В приказной избе воцарилось великое уныние. Просители шли в избу как и прежде, однако мзду получали теперь не пищики и подьячий, а засевший под образа плещеевский холоп, велевший именовать себя Кузьмой Ивановичем.
Приказным же людям доставалось теперь то, что воеводский холоп давал им в конце недели. И видит бог, сколь ничтожны стали их достатки!
Столь же оскудели и другие письменные и начальные люди Вологды, которые при князе Сумбулове имели доходы много крат больше. И оттого меж лучшими людьми вначале произошло некое смятение, а затем объявились супротив нового воеводы заводчики, начавшие тихую, поначалу неприметную гиль.

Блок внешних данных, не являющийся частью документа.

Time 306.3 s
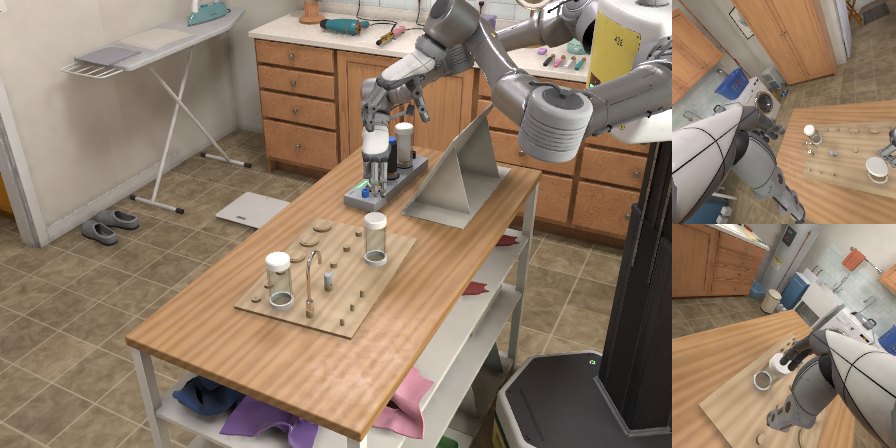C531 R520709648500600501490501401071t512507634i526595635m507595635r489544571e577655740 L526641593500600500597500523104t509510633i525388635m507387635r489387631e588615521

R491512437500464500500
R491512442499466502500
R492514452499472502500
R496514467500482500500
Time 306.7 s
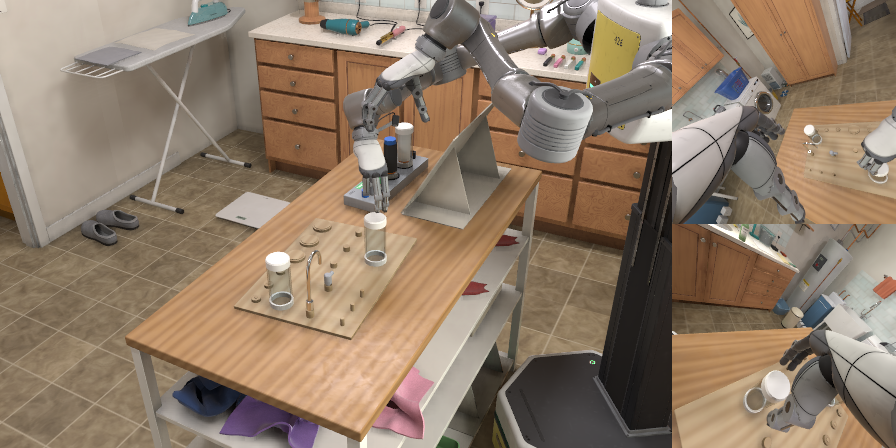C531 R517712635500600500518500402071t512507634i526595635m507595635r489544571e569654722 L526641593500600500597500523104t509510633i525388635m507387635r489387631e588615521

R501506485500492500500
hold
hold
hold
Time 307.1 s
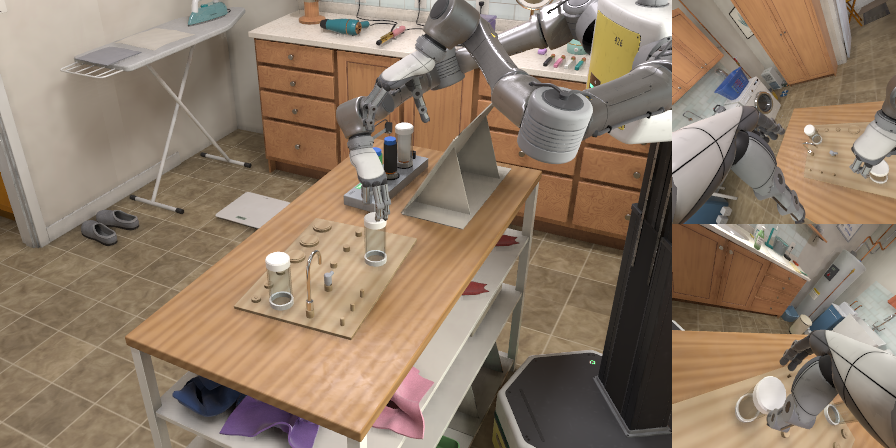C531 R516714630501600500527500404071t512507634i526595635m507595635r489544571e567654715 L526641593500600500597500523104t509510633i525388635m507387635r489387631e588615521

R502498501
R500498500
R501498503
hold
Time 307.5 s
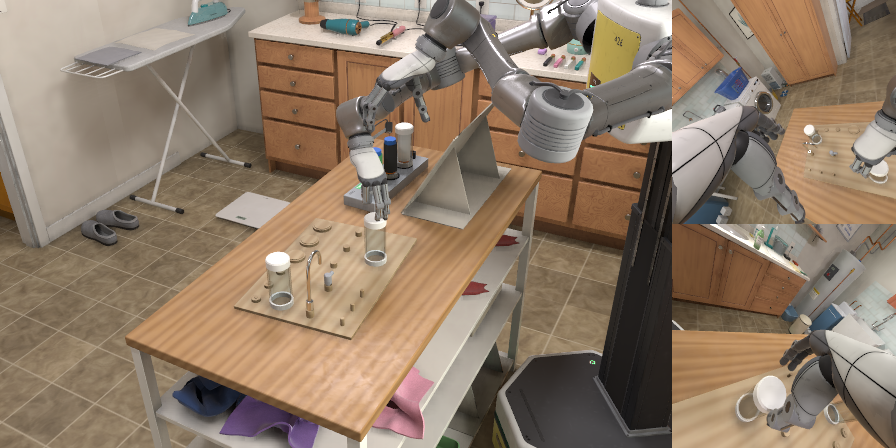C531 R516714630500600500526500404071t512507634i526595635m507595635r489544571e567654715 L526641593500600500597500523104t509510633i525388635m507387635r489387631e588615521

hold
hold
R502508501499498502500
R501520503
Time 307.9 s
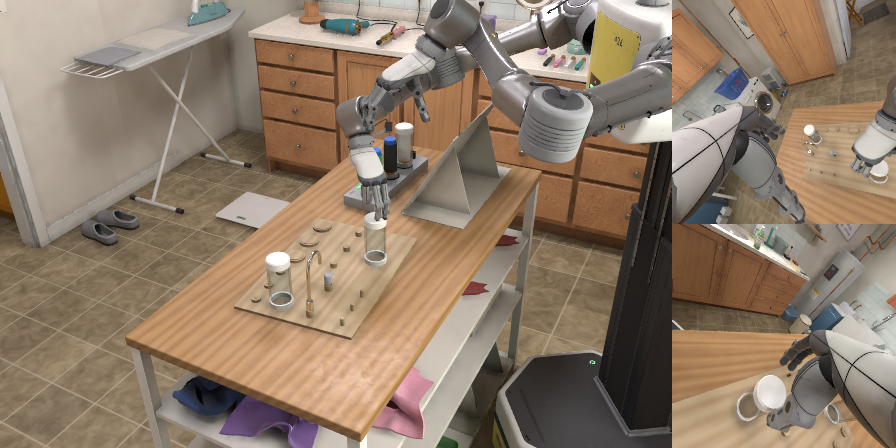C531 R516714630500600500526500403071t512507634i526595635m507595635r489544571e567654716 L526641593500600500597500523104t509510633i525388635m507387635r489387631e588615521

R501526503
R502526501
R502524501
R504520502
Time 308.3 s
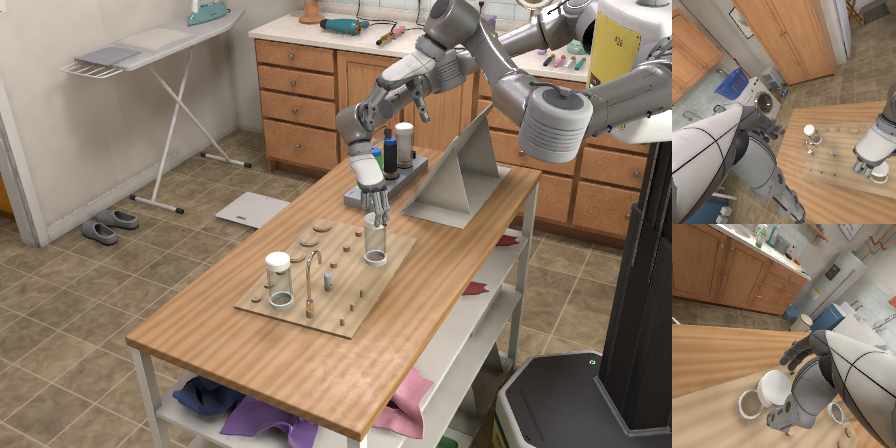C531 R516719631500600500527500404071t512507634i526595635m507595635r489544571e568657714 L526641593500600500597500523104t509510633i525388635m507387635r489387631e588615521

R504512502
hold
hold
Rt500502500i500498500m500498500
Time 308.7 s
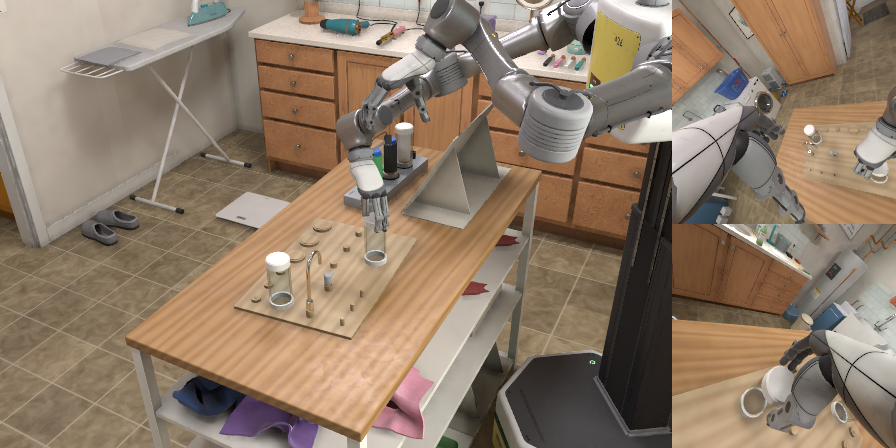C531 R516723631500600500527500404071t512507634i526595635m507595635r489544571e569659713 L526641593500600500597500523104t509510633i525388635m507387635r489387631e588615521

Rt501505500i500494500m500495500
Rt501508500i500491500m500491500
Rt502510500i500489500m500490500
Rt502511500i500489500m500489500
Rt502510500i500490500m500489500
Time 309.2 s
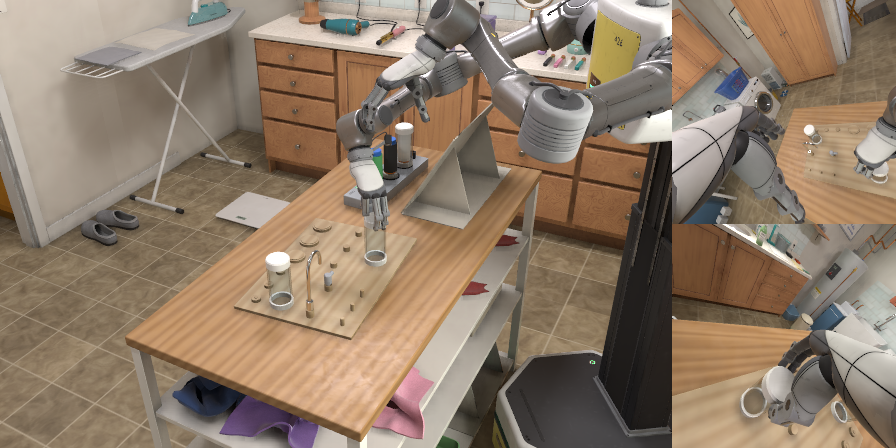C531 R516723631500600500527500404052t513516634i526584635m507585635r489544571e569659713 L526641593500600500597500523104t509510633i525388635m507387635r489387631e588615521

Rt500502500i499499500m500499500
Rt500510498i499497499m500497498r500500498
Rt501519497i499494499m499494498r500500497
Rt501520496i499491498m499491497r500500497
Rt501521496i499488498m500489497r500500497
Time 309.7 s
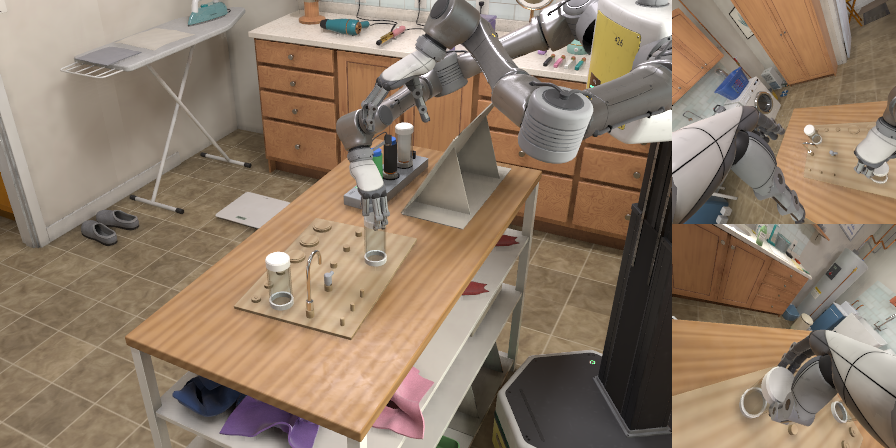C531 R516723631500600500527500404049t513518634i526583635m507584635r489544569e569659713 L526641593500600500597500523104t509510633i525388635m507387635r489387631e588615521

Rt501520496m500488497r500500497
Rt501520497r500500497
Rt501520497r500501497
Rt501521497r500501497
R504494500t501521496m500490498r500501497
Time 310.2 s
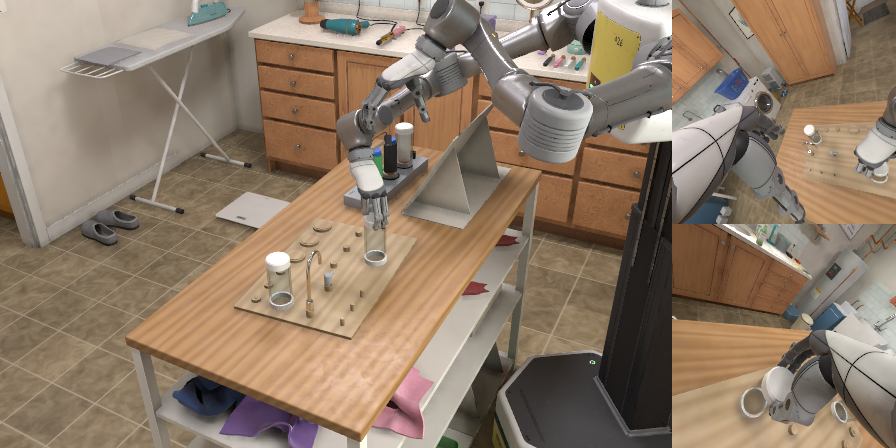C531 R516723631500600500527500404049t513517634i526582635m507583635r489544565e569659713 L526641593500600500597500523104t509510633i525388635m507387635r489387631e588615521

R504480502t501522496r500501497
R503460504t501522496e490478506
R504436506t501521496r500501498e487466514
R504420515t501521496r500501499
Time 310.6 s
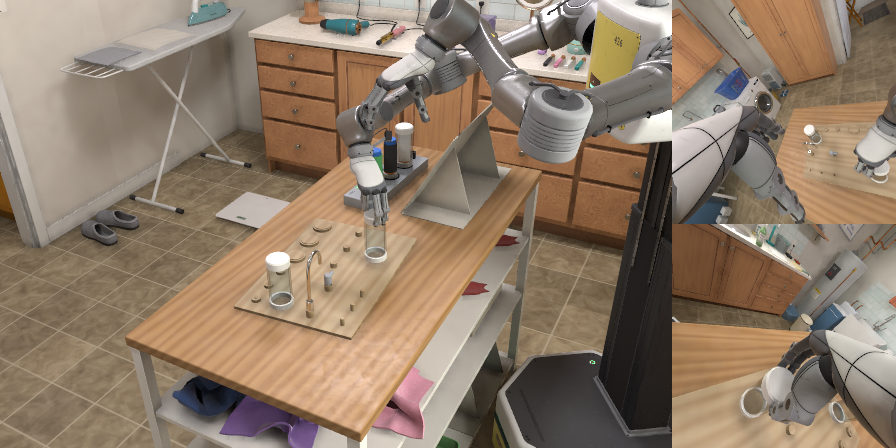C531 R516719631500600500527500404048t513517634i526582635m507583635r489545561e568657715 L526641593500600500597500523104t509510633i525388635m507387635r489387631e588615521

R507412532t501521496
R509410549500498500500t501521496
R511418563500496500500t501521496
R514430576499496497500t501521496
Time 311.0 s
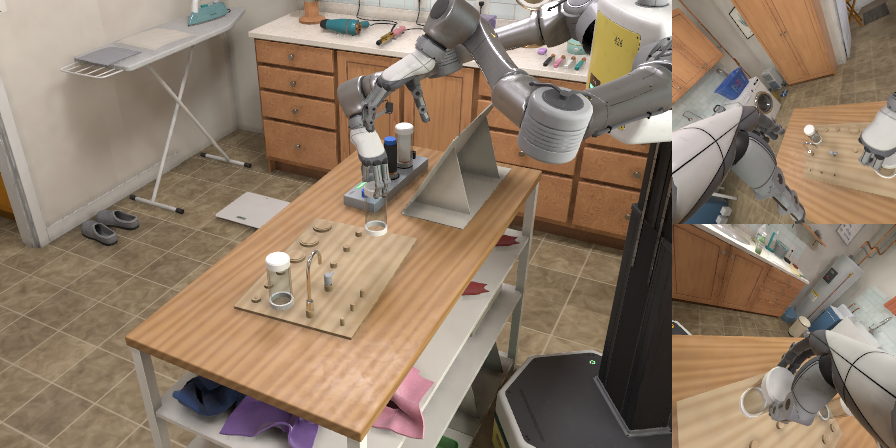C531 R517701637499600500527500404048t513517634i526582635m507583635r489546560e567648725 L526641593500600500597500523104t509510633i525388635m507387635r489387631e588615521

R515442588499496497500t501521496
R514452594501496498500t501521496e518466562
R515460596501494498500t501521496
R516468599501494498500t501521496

В приказной избе первым заводчиком оказался подьячий Петр Хрипунов. При старом воеводе более всего перепадало ему мзды, и потому теперь он оказался обиженным сильнее других. Два других пищика, что не брезговали подношениями, примкнули к подьячему, и лишь Тимоша остался от гилевщиков в стороне. Кузьма Иванович оказался ох как не прост и будто в воду глядел — с самого начала все верно понял.
Однажды в конце дня, когда все приказные люди уже понадевали шапки, Кузьма Иванович буркнул:
— Останься, Тимофей, ты мне надобен.
Тимоша снял шапку и повернулся к Кузьме Ивановичу. Тот подождал, пока все вышли, и сказал:
— Приходи, как стемнеет, в избу к Леонтию Степановичу. В ворота стукнешь четырежды. А спросят: «Кто таков?» — ответствуй: «Добрым людям — товарищ, недобрым — супостат».
Варлаам сразу же узнал о проделках нового воеводы: верные архиепископу люди и при Леонтии Степановиче оставались на старых местах, и владыка думал, что, как и прежде, он знает все.
Однако знал он лишь то, что и почти все жители Вологды: новый воевода хитер, жаден, увертлив; холопы его — как пиявки на больном: сосут кровь, пока не отвалятся; соглядатаи его, как тараканы, в любой избе.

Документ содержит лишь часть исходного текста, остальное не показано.